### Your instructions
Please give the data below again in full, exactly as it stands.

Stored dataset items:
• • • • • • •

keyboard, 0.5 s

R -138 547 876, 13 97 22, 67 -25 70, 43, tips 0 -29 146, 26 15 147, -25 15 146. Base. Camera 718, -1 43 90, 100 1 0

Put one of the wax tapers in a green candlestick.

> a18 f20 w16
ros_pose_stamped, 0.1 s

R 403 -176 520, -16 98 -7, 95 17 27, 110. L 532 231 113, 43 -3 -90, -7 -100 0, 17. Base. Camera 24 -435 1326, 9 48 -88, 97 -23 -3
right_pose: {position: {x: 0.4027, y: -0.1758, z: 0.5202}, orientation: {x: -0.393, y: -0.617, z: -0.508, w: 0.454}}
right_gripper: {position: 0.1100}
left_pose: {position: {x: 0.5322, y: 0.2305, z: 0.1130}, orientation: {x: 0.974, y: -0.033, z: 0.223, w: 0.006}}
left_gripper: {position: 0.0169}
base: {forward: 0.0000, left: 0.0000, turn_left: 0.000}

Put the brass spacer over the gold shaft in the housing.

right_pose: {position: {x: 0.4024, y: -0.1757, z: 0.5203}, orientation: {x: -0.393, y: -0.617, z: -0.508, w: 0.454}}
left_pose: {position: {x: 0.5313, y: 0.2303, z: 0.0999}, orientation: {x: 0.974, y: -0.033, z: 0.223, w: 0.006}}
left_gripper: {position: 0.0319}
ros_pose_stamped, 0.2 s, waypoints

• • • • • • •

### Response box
keyboard, 0.5 s

R -138 547 876, 13 97 22, 67 -25 70, 43, tips 0 -29 146, 26 15 147, -25 15 146. Base. Camera 718, -1 43 90, 100 1 0

Put one of the wax tapers in a green candlestick.

> a18 f20 w16
ros_pose_stamped, 0.1 s

R 403 -176 520, -16 98 -7, 95 17 27, 110. L 532 231 113, 43 -3 -90, -7 -100 0, 17. Base. Camera 24 -435 1326, 9 48 -88, 97 -23 -3
right_pose: {position: {x: 0.4027, y: -0.1758, z: 0.5202}, orientation: {x: -0.393, y: -0.617, z: -0.508, w: 0.454}}
right_gripper: {position: 0.1100}
left_pose: {position: {x: 0.5322, y: 0.2305, z: 0.1130}, orientation: {x: 0.974, y: -0.033, z: 0.223, w: 0.006}}
left_gripper: {position: 0.0169}
base: {forward: 0.0000, left: 0.0000, turn_left: 0.000}

Put the brass spacer over the gold shaft in the housing.

right_pose: {position: {x: 0.4024, y: -0.1757, z: 0.5203}, orientation: {x: -0.393, y: -0.617, z: -0.508, w: 0.454}}
left_pose: {position: {x: 0.5313, y: 0.2303, z: 0.0999}, orientation: {x: 0.974, y: -0.033, z: 0.223, w: 0.006}}
left_gripper: {position: 0.0319}
ros_pose_stamped, 0.2 s, waypoints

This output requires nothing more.